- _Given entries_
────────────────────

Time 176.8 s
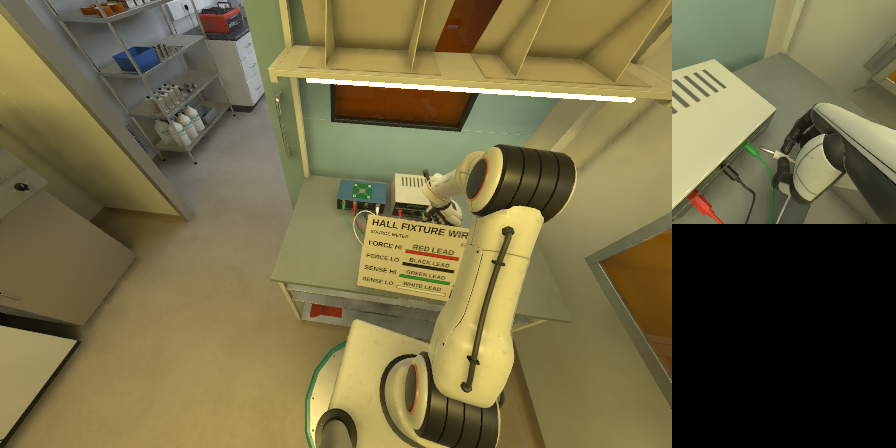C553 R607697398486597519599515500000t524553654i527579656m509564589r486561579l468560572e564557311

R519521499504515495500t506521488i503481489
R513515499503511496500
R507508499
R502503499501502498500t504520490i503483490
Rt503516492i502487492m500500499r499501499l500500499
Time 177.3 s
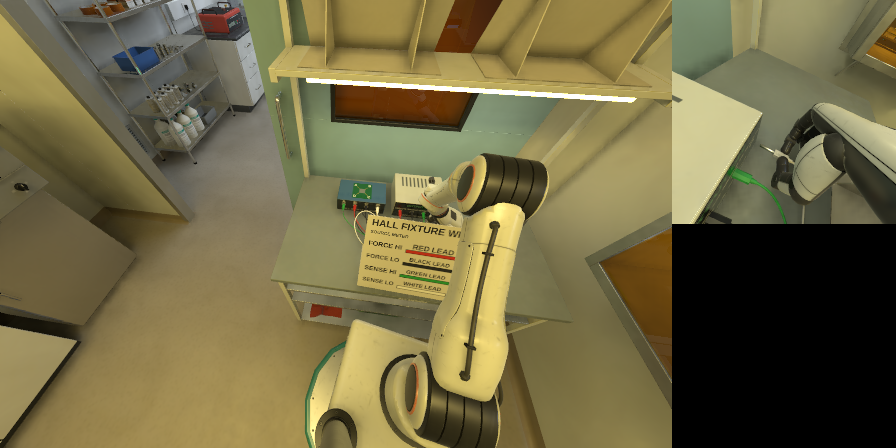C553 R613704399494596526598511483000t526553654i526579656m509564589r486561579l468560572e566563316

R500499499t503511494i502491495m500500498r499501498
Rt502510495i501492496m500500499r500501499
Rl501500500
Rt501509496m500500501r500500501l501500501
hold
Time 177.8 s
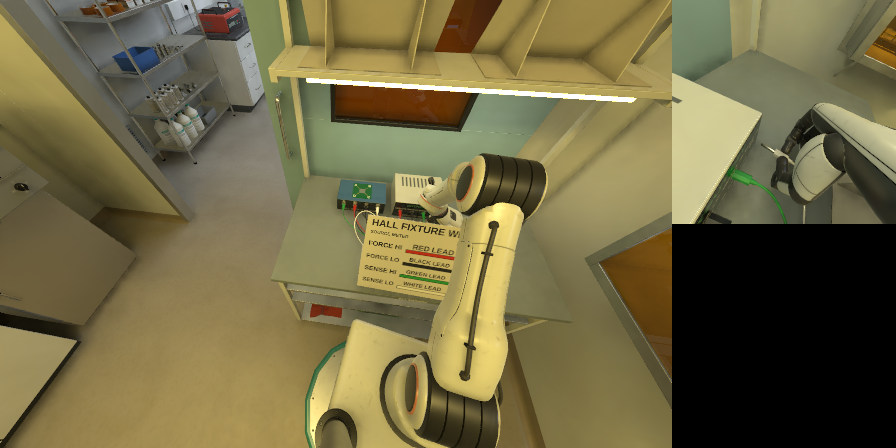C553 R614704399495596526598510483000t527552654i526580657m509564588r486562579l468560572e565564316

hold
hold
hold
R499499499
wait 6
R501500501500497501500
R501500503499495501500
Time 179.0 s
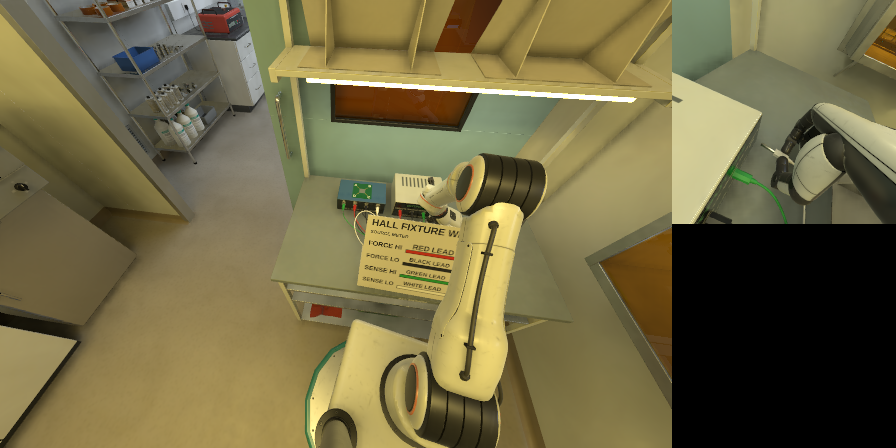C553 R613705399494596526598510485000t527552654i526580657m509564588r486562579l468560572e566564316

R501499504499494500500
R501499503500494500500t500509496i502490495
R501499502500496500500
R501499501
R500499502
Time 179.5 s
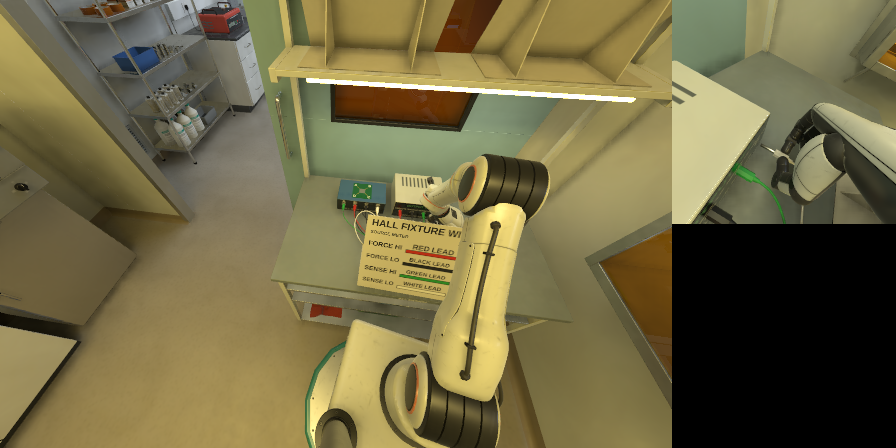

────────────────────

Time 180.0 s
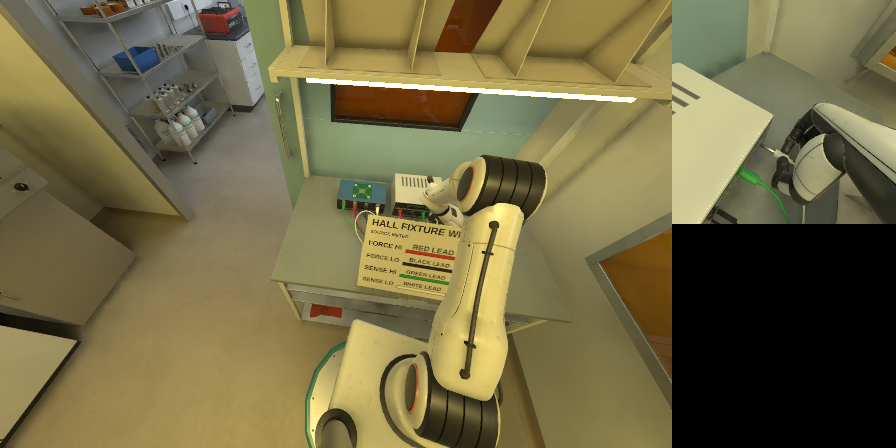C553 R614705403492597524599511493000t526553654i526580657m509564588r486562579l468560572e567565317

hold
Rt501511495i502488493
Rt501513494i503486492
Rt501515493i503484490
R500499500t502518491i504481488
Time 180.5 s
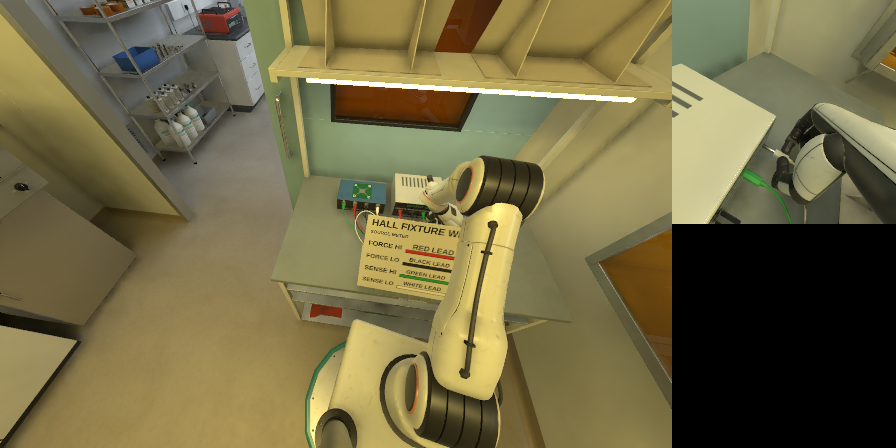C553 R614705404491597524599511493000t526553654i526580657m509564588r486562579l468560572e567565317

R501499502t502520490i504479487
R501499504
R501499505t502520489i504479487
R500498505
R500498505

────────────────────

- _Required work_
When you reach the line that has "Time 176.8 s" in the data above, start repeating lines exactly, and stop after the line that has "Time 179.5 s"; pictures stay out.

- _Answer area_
Time 176.8 s
C553 R607697398486597519599515500000t524553654i527579656m509564589r486561579l468560572e564557311

R519521499504515495500t506521488i503481489
R513515499503511496500
R507508499
R502503499501502498500t504520490i503483490
Rt503516492i502487492m500500499r499501499l500500499
Time 177.3 s
C553 R613704399494596526598511483000t526553654i526579656m509564589r486561579l468560572e566563316

R500499499t503511494i502491495m500500498r499501498
Rt502510495i501492496m500500499r500501499
Rl501500500
Rt501509496m500500501r500500501l501500501
hold
Time 177.8 s
C553 R614704399495596526598510483000t527552654i526580657m509564588r486562579l468560572e565564316

hold
hold
hold
R499499499
wait 6
R501500501500497501500
R501500503499495501500
Time 179.0 s
C553 R613705399494596526598510485000t527552654i526580657m509564588r486562579l468560572e566564316

R501499504499494500500
R501499503500494500500t500509496i502490495
R501499502500496500500
R501499501
R500499502
Time 179.5 s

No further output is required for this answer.